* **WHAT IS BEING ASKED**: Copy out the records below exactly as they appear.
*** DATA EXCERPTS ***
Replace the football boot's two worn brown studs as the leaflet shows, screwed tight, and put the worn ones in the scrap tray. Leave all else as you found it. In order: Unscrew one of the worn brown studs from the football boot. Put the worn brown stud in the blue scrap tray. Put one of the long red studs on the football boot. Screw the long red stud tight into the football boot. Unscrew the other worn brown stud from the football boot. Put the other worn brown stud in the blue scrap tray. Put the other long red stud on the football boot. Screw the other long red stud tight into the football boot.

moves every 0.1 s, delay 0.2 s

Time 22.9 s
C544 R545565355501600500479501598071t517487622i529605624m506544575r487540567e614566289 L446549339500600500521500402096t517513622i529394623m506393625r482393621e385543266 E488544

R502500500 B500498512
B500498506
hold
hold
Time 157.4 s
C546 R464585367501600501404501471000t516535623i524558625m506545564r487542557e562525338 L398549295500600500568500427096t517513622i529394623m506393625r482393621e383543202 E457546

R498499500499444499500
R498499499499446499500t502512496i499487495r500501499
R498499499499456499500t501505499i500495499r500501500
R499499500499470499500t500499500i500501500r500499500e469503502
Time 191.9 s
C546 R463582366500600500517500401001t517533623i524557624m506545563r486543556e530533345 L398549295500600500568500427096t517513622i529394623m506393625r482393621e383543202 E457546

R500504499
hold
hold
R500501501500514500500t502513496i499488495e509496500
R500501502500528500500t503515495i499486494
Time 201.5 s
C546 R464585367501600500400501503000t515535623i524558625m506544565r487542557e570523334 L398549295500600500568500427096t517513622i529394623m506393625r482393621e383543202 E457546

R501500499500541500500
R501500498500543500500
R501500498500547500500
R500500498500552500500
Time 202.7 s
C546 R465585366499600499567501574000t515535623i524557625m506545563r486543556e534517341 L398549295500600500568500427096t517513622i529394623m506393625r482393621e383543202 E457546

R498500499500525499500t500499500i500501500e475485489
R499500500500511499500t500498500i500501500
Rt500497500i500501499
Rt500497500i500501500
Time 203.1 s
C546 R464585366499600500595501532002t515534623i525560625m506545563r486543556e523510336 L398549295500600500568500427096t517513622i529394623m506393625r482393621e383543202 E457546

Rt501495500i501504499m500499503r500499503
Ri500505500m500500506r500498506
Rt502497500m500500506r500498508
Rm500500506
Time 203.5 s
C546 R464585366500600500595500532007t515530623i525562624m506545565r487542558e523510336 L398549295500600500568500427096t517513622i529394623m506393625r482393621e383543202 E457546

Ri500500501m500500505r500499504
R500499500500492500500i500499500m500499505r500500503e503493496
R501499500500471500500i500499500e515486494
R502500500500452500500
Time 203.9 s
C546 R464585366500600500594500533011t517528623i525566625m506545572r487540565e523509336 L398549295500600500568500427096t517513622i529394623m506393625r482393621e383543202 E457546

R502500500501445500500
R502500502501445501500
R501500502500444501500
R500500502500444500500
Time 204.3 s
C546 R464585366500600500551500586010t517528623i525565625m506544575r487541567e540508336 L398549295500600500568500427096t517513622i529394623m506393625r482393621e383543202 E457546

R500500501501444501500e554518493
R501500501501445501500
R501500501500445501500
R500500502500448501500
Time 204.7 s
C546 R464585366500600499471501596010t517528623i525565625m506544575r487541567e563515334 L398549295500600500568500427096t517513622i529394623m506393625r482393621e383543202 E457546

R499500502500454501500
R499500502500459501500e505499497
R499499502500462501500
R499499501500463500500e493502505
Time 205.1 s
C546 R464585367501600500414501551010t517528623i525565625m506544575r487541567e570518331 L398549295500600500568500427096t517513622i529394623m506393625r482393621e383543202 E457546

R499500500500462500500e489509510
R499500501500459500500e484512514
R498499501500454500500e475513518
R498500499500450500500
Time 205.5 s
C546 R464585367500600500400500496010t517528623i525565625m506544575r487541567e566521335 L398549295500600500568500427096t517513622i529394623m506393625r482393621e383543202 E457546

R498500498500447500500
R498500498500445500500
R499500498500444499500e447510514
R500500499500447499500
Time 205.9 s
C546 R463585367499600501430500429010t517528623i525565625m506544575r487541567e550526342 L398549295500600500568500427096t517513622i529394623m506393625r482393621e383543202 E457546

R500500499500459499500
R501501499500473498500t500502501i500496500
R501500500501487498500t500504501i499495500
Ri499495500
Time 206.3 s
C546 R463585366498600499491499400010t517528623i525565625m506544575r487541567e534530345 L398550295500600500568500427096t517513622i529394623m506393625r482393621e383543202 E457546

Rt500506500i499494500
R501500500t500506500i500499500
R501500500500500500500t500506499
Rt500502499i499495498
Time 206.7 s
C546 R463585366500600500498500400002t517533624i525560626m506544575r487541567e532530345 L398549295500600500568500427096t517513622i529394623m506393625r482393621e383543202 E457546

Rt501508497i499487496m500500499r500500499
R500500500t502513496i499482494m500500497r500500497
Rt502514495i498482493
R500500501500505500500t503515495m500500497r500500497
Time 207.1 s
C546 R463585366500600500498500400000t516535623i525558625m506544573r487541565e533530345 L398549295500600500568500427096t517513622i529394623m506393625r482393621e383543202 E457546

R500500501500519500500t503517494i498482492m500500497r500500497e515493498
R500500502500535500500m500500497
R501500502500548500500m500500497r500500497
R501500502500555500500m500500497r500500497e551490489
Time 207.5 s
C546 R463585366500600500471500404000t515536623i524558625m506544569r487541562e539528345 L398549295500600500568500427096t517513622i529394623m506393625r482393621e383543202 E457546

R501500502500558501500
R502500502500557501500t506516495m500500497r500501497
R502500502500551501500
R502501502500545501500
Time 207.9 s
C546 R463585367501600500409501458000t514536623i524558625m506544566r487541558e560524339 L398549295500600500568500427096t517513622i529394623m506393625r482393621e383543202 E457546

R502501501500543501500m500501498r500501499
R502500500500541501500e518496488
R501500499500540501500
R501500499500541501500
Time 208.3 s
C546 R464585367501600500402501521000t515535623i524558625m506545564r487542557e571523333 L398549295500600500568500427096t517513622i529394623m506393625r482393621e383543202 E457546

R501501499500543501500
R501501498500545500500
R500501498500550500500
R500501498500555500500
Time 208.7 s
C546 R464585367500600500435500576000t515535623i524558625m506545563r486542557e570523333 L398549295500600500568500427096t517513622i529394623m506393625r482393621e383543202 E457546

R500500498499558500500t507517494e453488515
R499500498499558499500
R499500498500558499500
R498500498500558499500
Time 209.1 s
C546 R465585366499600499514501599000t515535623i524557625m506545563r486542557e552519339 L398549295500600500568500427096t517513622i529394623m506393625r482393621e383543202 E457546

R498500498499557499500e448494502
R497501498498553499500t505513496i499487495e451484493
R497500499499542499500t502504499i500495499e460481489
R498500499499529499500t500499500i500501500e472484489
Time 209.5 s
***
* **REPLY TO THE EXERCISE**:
Replace the football boot's two worn brown studs as the leaflet shows, screwed tight, and put the worn ones in the scrap tray. Leave all else as you found it. In order: Unscrew one of the worn brown studs from the football boot. Put the worn brown stud in the blue scrap tray. Put one of the long red studs on the football boot. Screw the long red stud tight into the football boot. Unscrew the other worn brown stud from the football boot. Put the other worn brown stud in the blue scrap tray. Put the other long red stud on the football boot. Screw the other long red stud tight into the football boot.

moves every 0.1 s, delay 0.2 s

Time 22.9 s
C544 R545565355501600500479501598071t517487622i529605624m506544575r487540567e614566289 L446549339500600500521500402096t517513622i529394623m506393625r482393621e385543266 E488544

R502500500 B500498512
B500498506
hold
hold
Time 157.4 s
C546 R464585367501600501404501471000t516535623i524558625m506545564r487542557e562525338 L398549295500600500568500427096t517513622i529394623m506393625r482393621e383543202 E457546

R498499500499444499500
R498499499499446499500t502512496i499487495r500501499
R498499499499456499500t501505499i500495499r500501500
R499499500499470499500t500499500i500501500r500499500e469503502
Time 191.9 s
C546 R463582366500600500517500401001t517533623i524557624m506545563r486543556e530533345 L398549295500600500568500427096t517513622i529394623m506393625r482393621e383543202 E457546

R500504499
hold
hold
R500501501500514500500t502513496i499488495e509496500
R500501502500528500500t503515495i499486494
Time 201.5 s
C546 R464585367501600500400501503000t515535623i524558625m506544565r487542557e570523334 L398549295500600500568500427096t517513622i529394623m506393625r482393621e383543202 E457546

R501500499500541500500
R501500498500543500500
R501500498500547500500
R500500498500552500500
Time 202.7 s
C546 R465585366499600499567501574000t515535623i524557625m506545563r486543556e534517341 L398549295500600500568500427096t517513622i529394623m506393625r482393621e383543202 E457546

R498500499500525499500t500499500i500501500e475485489
R499500500500511499500t500498500i500501500
Rt500497500i500501499
Rt500497500i500501500
Time 203.1 s
C546 R464585366499600500595501532002t515534623i525560625m506545563r486543556e523510336 L398549295500600500568500427096t517513622i529394623m506393625r482393621e383543202 E457546

Rt501495500i501504499m500499503r500499503
Ri500505500m500500506r500498506
Rt502497500m500500506r500498508
Rm500500506
Time 203.5 s
C546 R464585366500600500595500532007t515530623i525562624m506545565r487542558e523510336 L398549295500600500568500427096t517513622i529394623m506393625r482393621e383543202 E457546

Ri500500501m500500505r500499504
R500499500500492500500i500499500m500499505r500500503e503493496
R501499500500471500500i500499500e515486494
R502500500500452500500
Time 203.9 s
C546 R464585366500600500594500533011t517528623i525566625m506545572r487540565e523509336 L398549295500600500568500427096t517513622i529394623m506393625r482393621e383543202 E457546

R502500500501445500500
R502500502501445501500
R501500502500444501500
R500500502500444500500
Time 204.3 s
C546 R464585366500600500551500586010t517528623i525565625m506544575r487541567e540508336 L398549295500600500568500427096t517513622i529394623m506393625r482393621e383543202 E457546

R500500501501444501500e554518493
R501500501501445501500
R501500501500445501500
R500500502500448501500
Time 204.7 s
C546 R464585366500600499471501596010t517528623i525565625m506544575r487541567e563515334 L398549295500600500568500427096t517513622i529394623m506393625r482393621e383543202 E457546

R499500502500454501500
R499500502500459501500e505499497
R499499502500462501500
R499499501500463500500e493502505
Time 205.1 s
C546 R464585367501600500414501551010t517528623i525565625m506544575r487541567e570518331 L398549295500600500568500427096t517513622i529394623m506393625r482393621e383543202 E457546

R499500500500462500500e489509510
R499500501500459500500e484512514
R498499501500454500500e475513518
R498500499500450500500
Time 205.5 s
C546 R464585367500600500400500496010t517528623i525565625m506544575r487541567e566521335 L398549295500600500568500427096t517513622i529394623m506393625r482393621e383543202 E457546

R498500498500447500500
R498500498500445500500
R499500498500444499500e447510514
R500500499500447499500
Time 205.9 s
C546 R463585367499600501430500429010t517528623i525565625m506544575r487541567e550526342 L398549295500600500568500427096t517513622i529394623m506393625r482393621e383543202 E457546

R500500499500459499500
R501501499500473498500t500502501i500496500
R501500500501487498500t500504501i499495500
Ri499495500
Time 206.3 s
C546 R463585366498600499491499400010t517528623i525565625m506544575r487541567e534530345 L398550295500600500568500427096t517513622i529394623m506393625r482393621e383543202 E457546

Rt500506500i499494500
R501500500t500506500i500499500
R501500500500500500500t500506499
Rt500502499i499495498
Time 206.7 s
C546 R463585366500600500498500400002t517533624i525560626m506544575r487541567e532530345 L398549295500600500568500427096t517513622i529394623m506393625r482393621e383543202 E457546

Rt501508497i499487496m500500499r500500499
R500500500t502513496i499482494m500500497r500500497
Rt502514495i498482493
R500500501500505500500t503515495m500500497r500500497
Time 207.1 s
C546 R463585366500600500498500400000t516535623i525558625m506544573r487541565e533530345 L398549295500600500568500427096t517513622i529394623m506393625r482393621e383543202 E457546

R500500501500519500500t503517494i498482492m500500497r500500497e515493498
R500500502500535500500m500500497
R501500502500548500500m500500497r500500497
R501500502500555500500m500500497r500500497e551490489
Time 207.5 s
C546 R463585366500600500471500404000t515536623i524558625m506544569r487541562e539528345 L398549295500600500568500427096t517513622i529394623m506393625r482393621e383543202 E457546

R501500502500558501500
R502500502500557501500t506516495m500500497r500501497
R502500502500551501500
R502501502500545501500
Time 207.9 s
C546 R463585367501600500409501458000t514536623i524558625m506544566r487541558e560524339 L398549295500600500568500427096t517513622i529394623m506393625r482393621e383543202 E457546

R502501501500543501500m500501498r500501499
R502500500500541501500e518496488
R501500499500540501500
R501500499500541501500
Time 208.3 s
C546 R464585367501600500402501521000t515535623i524558625m506545564r487542557e571523333 L398549295500600500568500427096t517513622i529394623m506393625r482393621e383543202 E457546

R501501499500543501500
R501501498500545500500
R500501498500550500500
R500501498500555500500
Time 208.7 s
C546 R464585367500600500435500576000t515535623i524558625m506545563r486542557e570523333 L398549295500600500568500427096t517513622i529394623m506393625r482393621e383543202 E457546

R500500498499558500500t507517494e453488515
R499500498499558499500
R499500498500558499500
R498500498500558499500
Time 209.1 s
C546 R465585366499600499514501599000t515535623i524557625m506545563r486542557e552519339 L398549295500600500568500427096t517513622i529394623m506393625r482393621e383543202 E457546

R498500498499557499500e448494502
R497501498498553499500t505513496i499487495e451484493
R497500499499542499500t502504499i500495499e460481489
R498500499499529499500t500499500i500501500e472484489
Time 209.5 s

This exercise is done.